Ritter Emicho trägt das Mal des Unaussprechlichen und befindet sich damit in seiner Gewalt. Doch Farin ist nicht bereit, kampflos aufzugeben und er sucht nach einem Weg, ihn zu retten. Ausgerechnet in ihrer alten Burg befindet sich ein Buch, in welchem sich möglicherweise die Lösung findet - doch sowohl Buch als auch Lösung befinden sich in verschiedenen Teilen des Weltenreiches. Farin und drei Gefährten machen sich auf einen gefahrvollen Weg. Doch auch Aross befindet sich auf einer gefahrvollen Reise - als Schifssjunge hat sie auf der Barbarossa angeheuert, um endlich Antworten auf ihre Fragen nach der Herkunft zu bekommen. Weder Farin noch Aross ahnen, wie nahe ihnen beiden der Feind ist.
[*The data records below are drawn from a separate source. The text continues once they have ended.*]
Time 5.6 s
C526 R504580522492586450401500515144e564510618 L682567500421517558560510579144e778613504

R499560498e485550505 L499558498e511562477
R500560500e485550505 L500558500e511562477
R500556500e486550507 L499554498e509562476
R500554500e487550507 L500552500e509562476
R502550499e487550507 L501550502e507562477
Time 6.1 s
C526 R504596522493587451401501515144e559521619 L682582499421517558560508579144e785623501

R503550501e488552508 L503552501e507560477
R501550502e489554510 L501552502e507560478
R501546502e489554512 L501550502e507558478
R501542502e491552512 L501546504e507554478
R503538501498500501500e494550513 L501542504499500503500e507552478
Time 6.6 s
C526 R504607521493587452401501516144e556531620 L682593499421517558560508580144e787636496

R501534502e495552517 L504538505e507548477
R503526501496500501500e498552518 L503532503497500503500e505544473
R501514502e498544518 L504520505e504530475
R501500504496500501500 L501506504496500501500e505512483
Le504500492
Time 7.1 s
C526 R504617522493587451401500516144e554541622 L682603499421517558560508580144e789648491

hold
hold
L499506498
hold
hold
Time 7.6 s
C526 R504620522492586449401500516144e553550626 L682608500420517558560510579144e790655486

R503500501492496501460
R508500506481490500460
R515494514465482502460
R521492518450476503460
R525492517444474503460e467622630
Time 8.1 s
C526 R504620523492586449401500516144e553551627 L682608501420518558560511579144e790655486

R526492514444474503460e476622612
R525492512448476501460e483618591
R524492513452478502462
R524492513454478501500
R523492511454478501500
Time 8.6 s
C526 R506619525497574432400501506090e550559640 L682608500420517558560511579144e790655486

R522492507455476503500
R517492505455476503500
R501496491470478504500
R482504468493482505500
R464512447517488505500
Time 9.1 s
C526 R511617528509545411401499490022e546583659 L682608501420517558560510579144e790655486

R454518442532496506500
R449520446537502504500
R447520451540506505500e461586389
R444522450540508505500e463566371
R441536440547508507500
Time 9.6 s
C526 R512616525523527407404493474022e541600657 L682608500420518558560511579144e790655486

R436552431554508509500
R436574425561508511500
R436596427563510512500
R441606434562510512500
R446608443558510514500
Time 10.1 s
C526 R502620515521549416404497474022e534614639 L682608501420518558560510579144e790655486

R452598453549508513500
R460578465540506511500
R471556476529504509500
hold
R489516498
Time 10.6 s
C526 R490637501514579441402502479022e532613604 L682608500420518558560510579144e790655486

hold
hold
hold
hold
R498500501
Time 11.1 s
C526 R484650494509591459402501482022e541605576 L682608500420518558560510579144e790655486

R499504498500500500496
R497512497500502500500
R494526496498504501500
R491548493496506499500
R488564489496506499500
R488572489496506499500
Schon Band 3 und es wird nur noch einen geben! Eigentlich kann ich mit High Fantasy, Quests, tapferen Rittern und dem Kampf zwischen Gut und Böse sowie Auserwählten oder Prophezeiungen nichts anfangen. Doch obwohl alles hier vorkommt, fesselt mich die Geschichte noch immer und scheinbar mit jedem Band mehr. Das ist zum einen den humorvollen Wortspielereien und dem allgemeinen Witz der Story geschuldet, zum anderen, dass Feuerbach trotz aller Klischees, die er benutzt, ständig mit einem Feuerwerk an originellen Ideen und Wendungen aufwartet. Nicht zu vergessen Robert Frank, der Sprecher der Hörbücher, der auch sichtlich (hörbar!) Spaß daran hat, die Figuren in seinem Sinne agieren zu lassen. Eine außergewöhnliche Fantasyreihe, von der ich nun einen außergewöhnlichen Abschluss erwarte(n darf).